CookieScript is a Google-certified CMP and is currently included in Google’s Gold tier. It is also among the more affordable options on the market, with pricing starting at €8 per domain per month for basic features and €19 per domain per month for full compliance.
Conclusion
The bigger picture here is pretty simple: regulators are paying less attention to polished compliance language and more attention to what companies can actually prove.
If consent records are messy, breach response is slow, or intrusive monitoring is poorly justified, that is where things start to unravel. The same goes for AI tools — this is one of those areas where moving fast without thinking through privacy risks is just asking for trouble.
Frequently Asked Questions
How do I keep up with GDPR changes in 2026?
The main themes worth watching are pretty practical: proving consent, handling data subject requests properly, tightening breach response, being careful with surveillance, and paying more attention to privacy risks around AI. In other words, regulators are looking less at what companies say in policies and more at what they can actually show in practice. That is where tools like CookieScript can help on the consent side, especially with User consents recording, Advanced reporting, Cookie Scanner, and Automatic monthly scans, which make it easier to keep consent management organized over time.
How can I prove consent for direct marketing?
You need more than a general claim that consent was collected. You should be able to show when it was given, how it was obtained, and what the person agreed to. That is exactly why having a usable record matters. CookieScript helps here with User consents recording, Advanced reporting, and cookie banner, which make consent easier to collect, store, and review later if questions come up.
What causes most GDPR breaches right now?
A lot of them still come down to basics: human error, cybersecurity incidents, and late reporting. That is what makes breach trends so frustrating — the weak spots are often familiar. CookieScript is not a full breach response tool, but it can help reduce one part of the mess by giving teams better visibility into tracking technologies through Cookie Scanner, Automatic monthly scans, Automatic script blocking, and Third-party cookie blocking. That makes it easier to keep unnecessary or risky scripts under control.
When do I actually need a DPIA under GDPR?
Usually when processing is likely to create a high risk to people’s rights and freedoms.

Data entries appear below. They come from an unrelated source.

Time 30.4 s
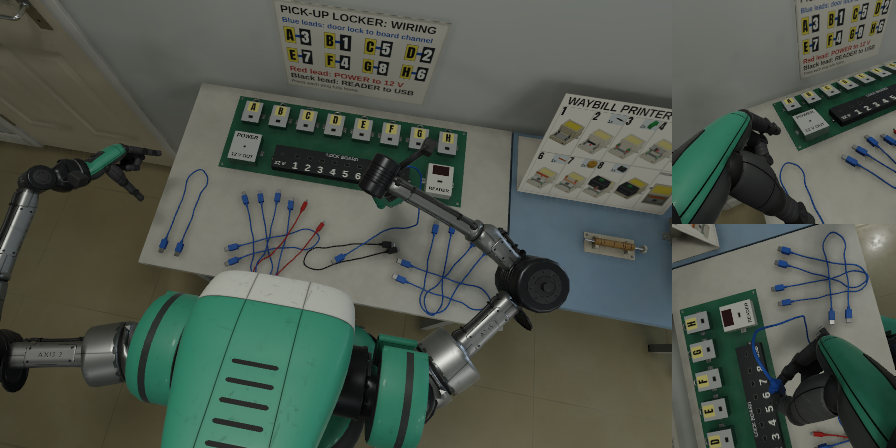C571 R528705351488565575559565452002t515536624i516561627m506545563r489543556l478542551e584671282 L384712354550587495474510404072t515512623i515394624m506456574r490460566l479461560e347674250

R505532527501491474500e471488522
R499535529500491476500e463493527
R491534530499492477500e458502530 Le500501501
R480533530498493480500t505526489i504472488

That can include systematic monitoring, intrusive surveillance, employee monitoring, or processing that involves health data or other sensitive data. A DPIA is really about spotting the privacy risk before the setup goes live. On the website compliance side, CookieScript can support that process by making tracking more visible through Cookie Scanner, Automatic monthly scans, and clearer disclosures through the Privacy Policy Generator and Cookie Policy Generator.
What are regulators checking most in 2026?
A lot of attention is going to the operational side of compliance: access controls, backups, audit logs, and whether earlier compliance issues were actually fixed. That tells you what regulators care about right now — not just policy wording, but whether controls are in place and working. For consent and transparency, CookieScript helps with the kind of evidence regulators expect to see, especially through User consents recording, Advanced reporting, geo targeting, and cookie banner sharing across multiple sites.
Can AI-generated images create GDPR problems?
Yes, especially when they involve identifiable individuals who were depicted without their knowledge or consent. The risk gets even more serious when children or other vulnerable groups are involved. CookieScript does not solve AI governance on its own, but it can help with the transparency and consent layer around embedded third-party tools through cookie banner, GEO targeting, Automatic script blocking, and clear disclosures generated with the Privacy Policy Generator and Cookie Policy Generator. That at least helps organizations stay clearer about what is running on the site and what users are agreeing to.